3): tf.keras进行模型训练、推理时,input_data可以直接传递tf.data.Dataset
2. TensorFlow的官方案例,是依据字符进行文本生成的,基本流程是,给定一个句子,预测其下一个字符。因此该模型不知道单词是怎么拼写的,不知道字成词,因为他是字符级的,它只知道预测下一个字符。因此,可能生成了不存在的单词或者词语。
3. 该模型只有三层(char-embedding、GRU、FC),但参数巨大,训练十分缓慢(i7CPU训练一个epoch差不多半个小时)。而且这里,char-embedding是直接训练出来了,而不是通过fasttext或者gensim训练出来,然后在做fine-tuning的。
【三】代码如下:
# -*- coding:utf-8 -*-
import tensorflow as tf
import numpy as np
import os
import time
tf.enable_eager_execution()
# 1. 数据下载
path = tf.keras.utils.get_file('shakespeare.txt',
'https://storage.googleapis.com/download.tensorflow.org/data/shakespeare.txt')
#2. 数据预处理
with open(path) as f:
# text 是个字符串
text = f.read()
# 3. 将组成文本的字符全部提取出来,注意 vocab是个list
vocab = sorted(set(text))
# 4. 创建text-->int的映射关系
char2idx = {u:i for i, u in enumerate(vocab)}
idx2char = np.array(vocab)
text_as_int = np.array([char2idx[c] for c in text])
# 5. 借用dataset的batch方法,将text划分为定长的句子
seq_length = 100
examples_per_epoch = len(text)//seq_length
char_dataset = tf.data.Dataset.from_tensor_slices(text_as_int)
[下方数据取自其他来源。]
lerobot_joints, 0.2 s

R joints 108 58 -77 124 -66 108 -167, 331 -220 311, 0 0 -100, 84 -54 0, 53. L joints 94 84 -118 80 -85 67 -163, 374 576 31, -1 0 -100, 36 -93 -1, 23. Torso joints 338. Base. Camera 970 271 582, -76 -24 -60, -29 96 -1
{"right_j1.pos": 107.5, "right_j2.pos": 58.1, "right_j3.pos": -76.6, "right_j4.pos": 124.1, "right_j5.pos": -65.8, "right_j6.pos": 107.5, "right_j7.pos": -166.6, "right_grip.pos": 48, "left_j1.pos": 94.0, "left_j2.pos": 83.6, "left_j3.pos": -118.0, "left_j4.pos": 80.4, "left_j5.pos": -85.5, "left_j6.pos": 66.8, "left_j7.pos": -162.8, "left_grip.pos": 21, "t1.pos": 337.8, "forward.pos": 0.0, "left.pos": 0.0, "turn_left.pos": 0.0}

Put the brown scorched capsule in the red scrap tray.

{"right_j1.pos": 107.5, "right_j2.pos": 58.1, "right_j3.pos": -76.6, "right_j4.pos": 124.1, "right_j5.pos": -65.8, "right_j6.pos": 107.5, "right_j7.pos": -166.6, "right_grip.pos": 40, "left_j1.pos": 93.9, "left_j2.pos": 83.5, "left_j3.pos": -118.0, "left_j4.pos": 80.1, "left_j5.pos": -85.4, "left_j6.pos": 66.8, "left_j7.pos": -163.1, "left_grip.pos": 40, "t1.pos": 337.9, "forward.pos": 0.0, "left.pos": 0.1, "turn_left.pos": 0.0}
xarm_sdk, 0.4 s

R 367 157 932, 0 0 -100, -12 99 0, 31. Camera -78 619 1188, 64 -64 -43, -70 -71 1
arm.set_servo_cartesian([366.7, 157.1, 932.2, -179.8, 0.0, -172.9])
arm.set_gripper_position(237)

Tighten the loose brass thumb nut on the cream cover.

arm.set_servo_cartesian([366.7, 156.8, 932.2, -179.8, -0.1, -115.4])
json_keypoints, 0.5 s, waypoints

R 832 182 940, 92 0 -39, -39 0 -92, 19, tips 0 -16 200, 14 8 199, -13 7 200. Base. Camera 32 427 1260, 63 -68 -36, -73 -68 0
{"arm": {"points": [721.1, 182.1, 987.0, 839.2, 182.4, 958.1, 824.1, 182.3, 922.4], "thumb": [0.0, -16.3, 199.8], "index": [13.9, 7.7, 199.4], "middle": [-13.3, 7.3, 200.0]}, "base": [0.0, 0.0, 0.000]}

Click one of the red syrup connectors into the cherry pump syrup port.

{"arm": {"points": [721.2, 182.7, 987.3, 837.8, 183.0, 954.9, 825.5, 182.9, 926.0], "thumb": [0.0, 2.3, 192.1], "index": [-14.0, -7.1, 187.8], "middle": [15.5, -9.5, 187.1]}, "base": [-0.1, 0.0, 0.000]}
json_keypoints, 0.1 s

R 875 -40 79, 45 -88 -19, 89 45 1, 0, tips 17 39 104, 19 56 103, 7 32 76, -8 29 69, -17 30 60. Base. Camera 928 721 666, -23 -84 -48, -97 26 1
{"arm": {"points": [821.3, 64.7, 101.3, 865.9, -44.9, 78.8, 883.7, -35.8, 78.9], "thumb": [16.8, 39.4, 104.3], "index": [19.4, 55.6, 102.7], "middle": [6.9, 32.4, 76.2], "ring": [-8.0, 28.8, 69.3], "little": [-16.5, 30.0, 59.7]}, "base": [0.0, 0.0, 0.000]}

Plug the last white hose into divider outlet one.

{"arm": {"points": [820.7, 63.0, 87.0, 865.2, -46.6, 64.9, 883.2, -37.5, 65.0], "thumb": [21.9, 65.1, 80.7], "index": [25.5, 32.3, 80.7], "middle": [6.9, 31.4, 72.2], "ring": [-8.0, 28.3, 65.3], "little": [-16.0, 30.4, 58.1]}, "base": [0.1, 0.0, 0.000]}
# 这里batch_size 加1的原因在于,下面对inputs和labels的生成。labels比inputs多一个字符
sequences = char_dataset.batch(seq_length+1, drop_remainder=True)
# 6. 将每个句子划分为inputs和labels。例如:hello,inputs = hell,label=ello
def split_input_target(chunk):
input_text = chunk[:-1]
target_text = chunk[1:]
return input_text, target_text
dataset = sequences.map(split_input_target)
# 7. 将句子划分为一个个batch
BATCH_SIZE = 64
steps_per_epoch = examples_per_epoch//BATCH_SIZE
BUFFER_SIZE = 10000
# drop_remainder 一般需要设置为true,表示当最后一组数据不够划分为一个batch时,将这组数据丢弃
dataset = dataset.shuffle(BUFFER_SIZE).batch(BATCH_SIZE, drop_remainder=True)
# 8. 模型搭建
# Length of the vocabulary in chars
vocab_size = len(vocab)
# The embedding dimension
embedding_dim = 256
# Number of RNN units
rnn_units = 1024
model = tf.keras.Sequential()
# 这里是字符embedding,所以是字符集大小*embedding_dim
model.add(tf.keras.layers.Embedding(input_dim=vocab_size,output_dim=embedding_dim,
batch_input_shape=[BATCH_SIZE,None]))
model.add(tf.keras.layers.GRU(units=rnn_units,
return_sequences=True,
recurrent_initializer='glorot_uniform',
stateful=True))
model.add(tf.keras.layers.Dense(units=vocab_size))
model.summary()
# 9. 模型配置
# optimizer 必须为 tf.train 下的opt,不能是keras下的opt
model.compile(optimizer=tf.train.AdamOptimizer(),loss=tf.losses.sparse_softmax_cross_entropy)
# 10 .设置回调函数
checkpoint_dir = './training_checkpoints'
checkpoint_prefix = os.path.join(checkpoint_dir, "ckpt_{epoch}")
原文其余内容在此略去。